Day Seven
The sun was rising as I left the hotel, so I took a few pictures of the sunrise over Lake Huron. It was a foggy morning, and it still was when I reached Brimley Beach. There is not much to say, but it was my first glimpse of Lake Superior. The next stop was the Point Iroquois Lighthouse, which was closed. I walked down a boardwalk to the beach. There was a fellow there connecting rocks, but I didn’t talk to him.
When I arrived at the Whitefish Point Lighthouse, the internet was down, so they couldn’t process credit cards for tickets, so I passed on visiting the museum. I just walked around the grounds, but I did get a picture of the Edmund Fitzgerald Memorial.
Sunrise St. Ignace, MI
I skipped the Crisp Point Lighthouse because my car couldn’t handle the access road and drove to Tahquamenon Falls State Park. The falls were impressive, not Niagara Falls but nice. I walked the trails for both the lower and upper falls. All told, I hiked for about an hour and a half.
My next stop was to be Twelvemile Beach Campground at Grand Marais, MI, but when I turned onto the dirt access road, the GPS showed it was fifty miles long. There was no way I was going to drive a hundred miles on a dirt road, so I passed again. I went to the Seney National Wildlife Refuge. The Marsh View Road is a seven-mile-long one-way dirt road. It wasn’t too rough. I assumed that it was the slow season for wildlife because I only saw three swans, a blue heron, a squirrel, and a crow.

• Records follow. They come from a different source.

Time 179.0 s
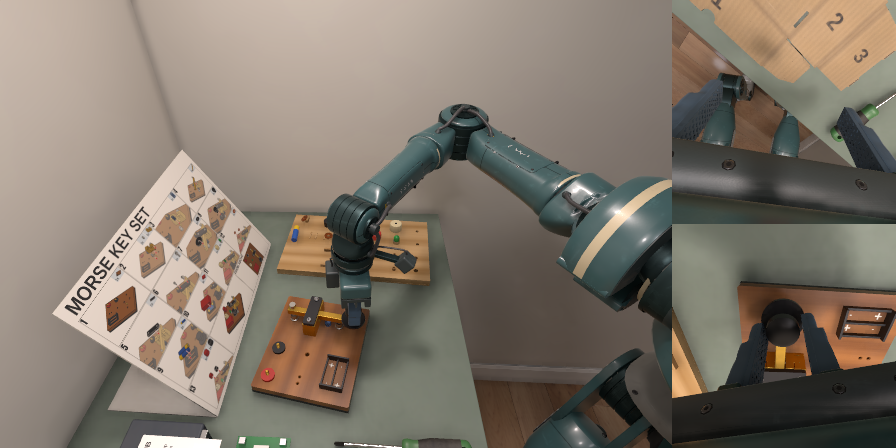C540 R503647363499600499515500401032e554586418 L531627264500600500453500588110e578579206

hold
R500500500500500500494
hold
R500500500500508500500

Seney National Wildlife Refuge
Brimley Beach
9/16/2025
St. Ignace, MI to Marquette, MI
303 Miles


I finally reached the Falling Rock Café and Bookstore in Munising, MI. I ordered a single espresso and asked the young man at the counter to pour it into a cup I had bought in Cortona, Italy. He thought it was the coolest thing. I noticed he had an accent, so I asked, “If I guess wrong where you are from, will you get mad at me?” He responded, “No,” and I guessed he was Lebanese. He said he was Macedonian. We had a long conversation about Macedonians, Albanians, Serbs, Turks, and Greeks. A who-hates-who discussion. The pour was decent, and I was a little tired, so I ordered a second one. When I was done, I asked him to rinse the cup for me. He admired it so much I gave it to him. He was an exchange student named David; I call him David of Macedonia, descended from Alexander the Great.
I swam in Lake Superior (if you can call it swimming if it is in three feet of water) at Sand Point Beach on the Pictured Rock Lakeshore. I wanted to see Pictured Rock but I wasn’t willing to take a cruise. I searched the internet and discovered that it can be seen from Miner’s Castle. The first place I stopped was a three-mile hike away from Miner’s Castle. I was speaking with two women, one of whom had been there before and said there was a parking lot right near it. I then drove to Miner’s Beach, and they arrived right behind me. There was a map there that said Miner’s Castle was a half-mile hike. I was moving fast on the trail and left them far behind me. Whatever trail I took, it was over a mile, not a half mile, but I finally got to where I wanted to go. The Pictured Rock is so far away I could barely make out the colors. I returned to Miner’s Beach parking lot without seeing the two women. I had assumed they had given up and turned back. I hoped that they weren’t lost out in the woods somewhere.


David of Macedonia


Lake Superior


Miner’s Castle








Great Lakes Shipwreck Museum





Tahquamenon Falls State Park


I made a quick stop at Alger County Veterans Memorial and then drove about eighty miles per hour to get to Marquette. I went straight to Lagniappe for crawdads over pasta and vegetables. I could eat half of the huge portion I was served, but I did make sure I finished all the crawdads. I ordered the beignets and ate one, and they boxed the other two. It was a good thing the Ramada Inn didn’t serve breakfast so I could eat the beignets for breakfast the next day.